Then, the belt clamping pressure command value is stepwise
increased from a low-pressure command value G to command values H,
I, J, and K, and the above-described oil pressure learning process
is carried out using the difference between the actual line
pressure and the present line pressure command value. In this case,
however, since the actual belt clamping pressure is determined as
the actual line pressure as described above, maximum command
pressure K is set to a value that does not exceed maximum pressure
of the belt clamping pressure.
[0089] Then, after maximum command pressure K in the above
correction process is instructed, the oil pressure is lowered, and
line pressure corresponding to the same line pressure command value
outputted at the start (stage G) of the learning process of the
line pressure command value is measured again (stage L), whereby it
is checked whether or not the line pressure control valve 61 is
faulty, based on whether or not oil pressure hysteresis occurs and
the magnitude of the hysteresis. When the line pressure control
valve 61 is faulty, an action, such as replacement of the line
pressure control valve 61 is taken, for example. Then, after the
learning correction of the line pressure command values has been
completed, the belt clamping pressure command value is set to an
initial value thereof, and the idling engine speed is reduced.
[0090] It should be noted that details of the learning correction
process of the line pressure command value are the same as those of
the learning correction process of the belt clamping pressure
command value shown in FIGS. 6 to 8, and hence detailed description
thereof is omitted.
[0091] After completion of the above-described oil pressure
learning process, "a learning completion flag" indicative of
completion of the oil pressure learning process is set in the RAM.
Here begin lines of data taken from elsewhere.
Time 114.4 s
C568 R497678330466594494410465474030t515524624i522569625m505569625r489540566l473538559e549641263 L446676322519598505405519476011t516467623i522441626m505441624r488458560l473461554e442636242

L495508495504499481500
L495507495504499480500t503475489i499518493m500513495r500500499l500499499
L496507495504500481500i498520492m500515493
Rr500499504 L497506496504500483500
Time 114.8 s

Therefore, by checking whether or not the learning completion flag
exists, it is possible to know whether or not learning correction
has already been performed.
[0092] It should be noted that here, although the learning
correction of the line pressure command value is executed after
execution of the learning correction of the belt clamping pressure
command value, the learning correction of the line pressure command
value may be executed before execution of the learning correction
of the belt clamping pressure command value.
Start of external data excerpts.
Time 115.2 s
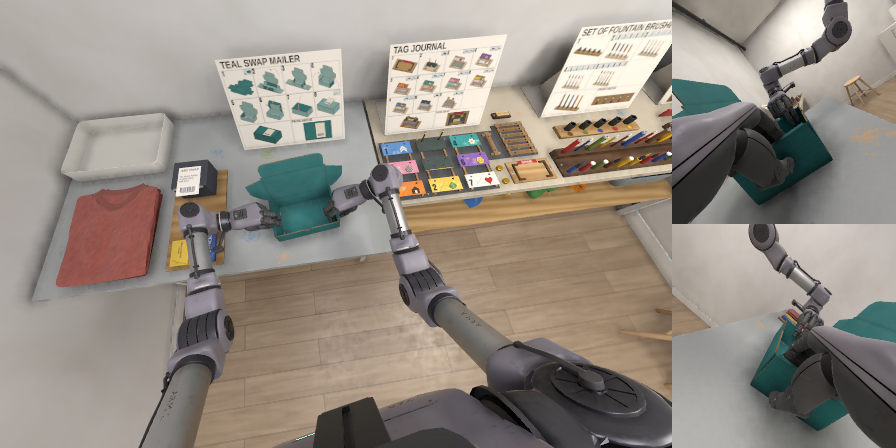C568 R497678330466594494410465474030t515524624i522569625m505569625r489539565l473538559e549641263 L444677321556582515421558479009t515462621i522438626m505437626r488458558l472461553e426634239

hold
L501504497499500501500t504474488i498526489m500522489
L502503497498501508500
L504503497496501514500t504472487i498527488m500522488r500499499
[0093] Next, a description will be given of the flow of the oil
pressure learning process for control of the continuously variable
transmission. FIG. 9 is a flowchart showing the flow of the oil
pressure learning process carried out by the CVTECU. Hereafter, the
flow of this process will be described using step numbers
(hereinafter denoted using "S").
[0094] First, a state in which a start command for starting oil
pressure learning correction can be accepted is established in
advance by an external input from a user or an operator (S110).
Then, it is determined whether or not the start command has been
inputted (S120). If the start command has not been inputted (S120:
NO), the present process is immediately terminated.
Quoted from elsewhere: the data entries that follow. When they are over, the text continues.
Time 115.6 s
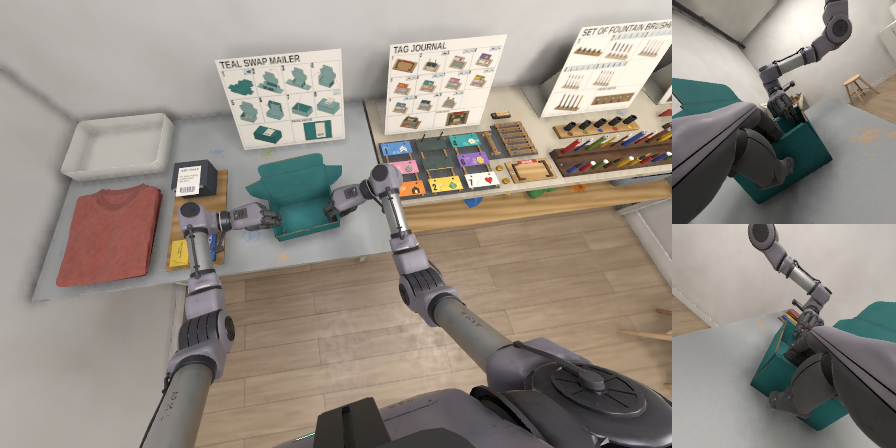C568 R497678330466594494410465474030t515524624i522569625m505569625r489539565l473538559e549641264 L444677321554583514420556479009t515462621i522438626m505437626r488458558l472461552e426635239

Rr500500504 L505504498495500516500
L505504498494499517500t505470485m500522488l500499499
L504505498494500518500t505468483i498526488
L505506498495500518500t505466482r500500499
[0095] On the other hand, if it is determined that the start
command for starting the oil pressure learning correction has been
inputted (S120: YES), the aforementioned learning correction
process of the belt clamping pressure command value is carried
out.
[0096] More specifically, first, a line pressure command value for
setting the line pressure to its maximum value is delivered to the
line pressure control solenoid 62 (S130). Then, a current belt
clamping pressure command value is calculated (S140) and actual
belt clamping pressure is measured (S150). Further, a correction
value is calculated based on the difference between the current
belt clamping pressure command value and the actual belt clamping
pressure (S160). The calculated correction value is stored in a
predetermined area in the RAM. The steps S130 to S160 are executed
in each of the stages of the leaning correction of the belt
clamping pressure command value.
[0097] Further, it is determined whether or not the leaning
correction of the belt clamping pressure command value has been
completed for all the stages (S170), and if it is determined that
the leaning correction has been completed for all the stages (S170:
YES), the program proceeds to the learning correction of the line
pressure command value.
[0098] More specifically, first, a belt clamping pressure command
value for setting the belt clamping pressure to its maximum value
is delivered to the belt clamping pressure control solenoid 82
(S180). Then, a current line pressure command value is calculated
(S190), and actual line pressure is measured (S200). Further, a
correction value is calculated based on the difference between the
current line pressure command value and the actual line pressure
(S210). The calculated correction value is stored in a
predetermined area in the RAM. The steps S180 to S210 are executed
in each of the stages of the leaning correction of the line
pressure command value.
[0099] Further, it is determined whether or not the leaning
correction of the line pressure command value has been completed
for all the stages (S220), and if it is determined that the leaning
correction has been completed for all the stages (S220: YES), the
process proceeds to the next step (S230), wherein it is determined
whether or not there is any abnormality in the learned correction
values.
[0100] The above determination of normality of the learned
correction values is made by setting criteria defined by conditions
which cannot be satisfied by normal computations, such as the
learned correction value being varied to increase and decrease from
one stage to another, exhibiting no linearity in the changes, and
the learned correction value assuming a normally impossible value,
in advance, and determining whether the criteria are satisfied. If
it is determined that there is abnormality in the learned
correction values (S230: NO), the present process is terminated. In
this case, the leaning correction may be carried out again from the
start.
[0101] If it is determined in S230 that there is no abnormality in
the learned correction values (S230: YES), all the correction
values stored in the RAM are written as group data in the
nonvolatile memory, such as the EEPROM (S240). Then, it is
determined whether or not the writing of the correction values has
been normally terminated (S250). If it is determined that the
writing of the correction values could not be normally terminated
(S250: NO), the present process is immediately terminated.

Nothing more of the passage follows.